The intentions behind the new GDPR are commendable: [1] to protect the fundamental rights and freedoms of individuals, in particular their right to protection of personal data, in a society where commercial enterprises and authorities have rapidly increasing capabilities to collect, store and combine personal information; and [2] to facilitate free movement of personal data within the European Union through a uniform legislation in all member states.
The Commission’s proposal is being reviewed and amended independently by the Council of the European Union and the European Parliament. In the Parliament, the Committee on Civil Liberties, Justice and Home Affairs (LIBE) was assigned the task of formulating the Parliament’s amendments. The first draft by the chairman of the Committee, Jan Philipp Albrecht, was criticized for insufficient consideration to the needs of epidemiological research. The proposed text threatened to restrict currently existing possibilities to produce scientific evidence based on European data analysis and, in turn, to impede efforts to improve public health and welfare in the union and elsewhere.
In October 2013, after a long period of negotiations surrounded by intense lobbying efforts, the LIBE Committee voted on its final amendments to the Commission’s proposal [1]. Alas, although some improvements were noted, the overall outcome was largely disappointing from an epidemiological perspective. The main points are summarized in the following.
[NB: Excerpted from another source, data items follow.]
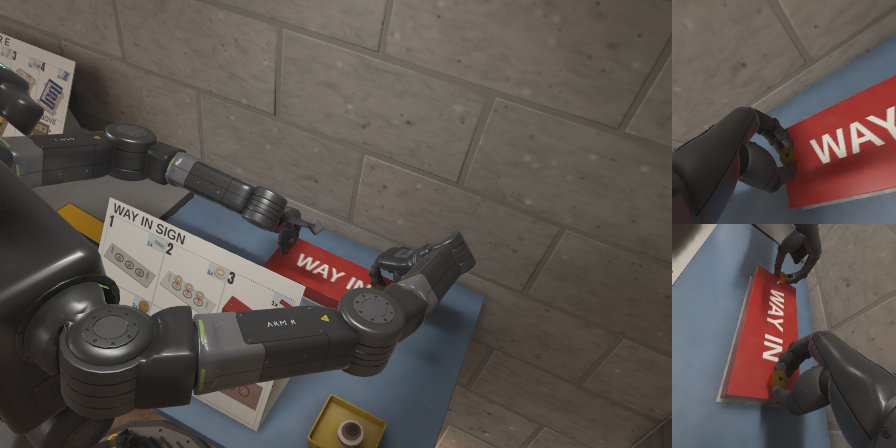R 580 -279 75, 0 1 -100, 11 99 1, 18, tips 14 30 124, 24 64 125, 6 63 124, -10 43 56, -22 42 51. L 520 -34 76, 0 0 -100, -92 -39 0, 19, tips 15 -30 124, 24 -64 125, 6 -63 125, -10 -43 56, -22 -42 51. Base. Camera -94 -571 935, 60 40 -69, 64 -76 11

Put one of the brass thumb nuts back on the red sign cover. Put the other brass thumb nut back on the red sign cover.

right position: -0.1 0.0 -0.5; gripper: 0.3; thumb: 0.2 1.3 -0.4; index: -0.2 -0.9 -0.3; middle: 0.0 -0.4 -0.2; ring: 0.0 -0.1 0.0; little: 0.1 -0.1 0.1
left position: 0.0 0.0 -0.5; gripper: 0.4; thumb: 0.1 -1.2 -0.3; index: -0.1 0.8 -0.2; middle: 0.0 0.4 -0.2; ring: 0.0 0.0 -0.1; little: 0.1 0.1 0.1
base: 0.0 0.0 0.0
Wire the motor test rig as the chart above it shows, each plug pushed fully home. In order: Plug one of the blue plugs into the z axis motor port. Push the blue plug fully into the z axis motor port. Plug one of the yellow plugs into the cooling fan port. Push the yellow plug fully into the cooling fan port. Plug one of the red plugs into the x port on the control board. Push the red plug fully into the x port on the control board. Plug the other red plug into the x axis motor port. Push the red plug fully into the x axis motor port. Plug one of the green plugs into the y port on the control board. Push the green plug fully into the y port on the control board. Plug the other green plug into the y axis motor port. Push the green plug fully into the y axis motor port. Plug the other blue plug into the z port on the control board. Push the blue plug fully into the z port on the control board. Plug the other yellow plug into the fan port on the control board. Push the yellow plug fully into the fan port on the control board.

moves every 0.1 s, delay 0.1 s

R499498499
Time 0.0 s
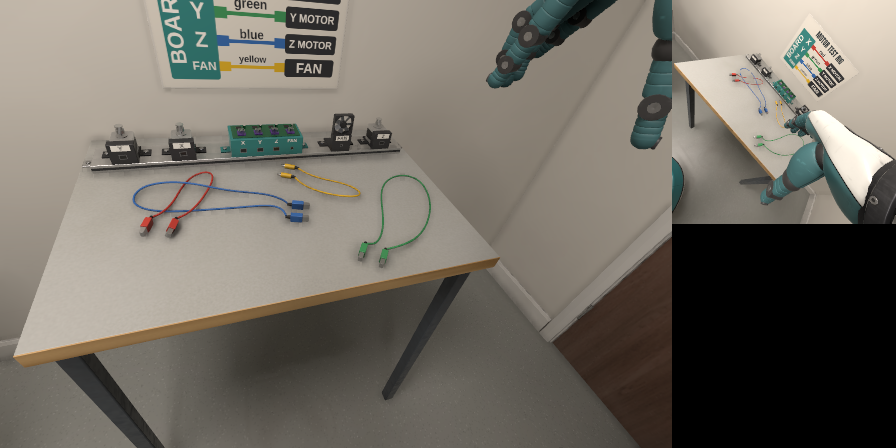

The first Articles with specific relevance for scientific research are concerned with general principles (Article 5) and lawfulness (Article 6) of personal data processing. Article 5b lays down that personal data shall be collected for specified, explicit and legitimate purposes and may not be further processed in a way incompatible with those purposes (“purpose limitation”). This corresponds to an identical principle in the current 95/46/EC Directive. However, in Directive 95/46/EC there was an exemption for research, namely that further processing of data for historical, statistical or scientific purposes is not to be considered as incompatible with the original purpose as long as Member States provide appropriate safeguards. This exemption was omitted in LIBE’s amendments, dramatically reducing the scope for data sharing between research groups and severely restraining the use of retrospective (historic) cohort study designs. Such studies utilize old data collections with exposure information that was collected for other purposes than the current scientific research. Thus, hundreds of thousands person-years of follow-up may have accumulated already at the start of the retrospective cohort study, making it possible to immediately test important public health hypotheses that would otherwise take decades to address. A typical example is the study of long-term health effects of Swedish snus (snuff) in an already existing cohort of construction workers [2]. If taken literally, the omission of the exemption threatens to eliminate the possibility to use administrative registers for epidemiological research altogether.